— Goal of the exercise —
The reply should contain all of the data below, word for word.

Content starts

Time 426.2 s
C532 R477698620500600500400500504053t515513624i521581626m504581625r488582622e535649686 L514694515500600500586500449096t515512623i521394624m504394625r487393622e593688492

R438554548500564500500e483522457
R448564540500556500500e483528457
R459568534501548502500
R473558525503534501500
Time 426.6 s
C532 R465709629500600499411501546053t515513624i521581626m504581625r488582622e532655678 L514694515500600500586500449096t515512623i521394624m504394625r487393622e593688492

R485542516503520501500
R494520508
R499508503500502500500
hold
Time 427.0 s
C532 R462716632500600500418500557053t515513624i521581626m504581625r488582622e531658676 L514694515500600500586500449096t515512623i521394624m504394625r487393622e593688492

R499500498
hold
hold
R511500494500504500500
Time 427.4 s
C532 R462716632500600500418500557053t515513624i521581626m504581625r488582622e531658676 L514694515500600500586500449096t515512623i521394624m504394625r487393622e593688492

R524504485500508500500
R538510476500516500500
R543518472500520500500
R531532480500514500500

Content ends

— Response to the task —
Time 426.2 s
C532 R477698620500600500400500504053t515513624i521581626m504581625r488582622e535649686 L514694515500600500586500449096t515512623i521394624m504394625r487393622e593688492

R438554548500564500500e483522457
R448564540500556500500e483528457
R459568534501548502500
R473558525503534501500
Time 426.6 s
C532 R465709629500600499411501546053t515513624i521581626m504581625r488582622e532655678 L514694515500600500586500449096t515512623i521394624m504394625r487393622e593688492

R485542516503520501500
R494520508
R499508503500502500500
hold
Time 427.0 s
C532 R462716632500600500418500557053t515513624i521581626m504581625r488582622e531658676 L514694515500600500586500449096t515512623i521394624m504394625r487393622e593688492

R499500498
hold
hold
R511500494500504500500
Time 427.4 s
C532 R462716632500600500418500557053t515513624i521581626m504581625r488582622e531658676 L514694515500600500586500449096t515512623i521394624m504394625r487393622e593688492

R524504485500508500500
R538510476500516500500
R543518472500520500500
R531532480500514500500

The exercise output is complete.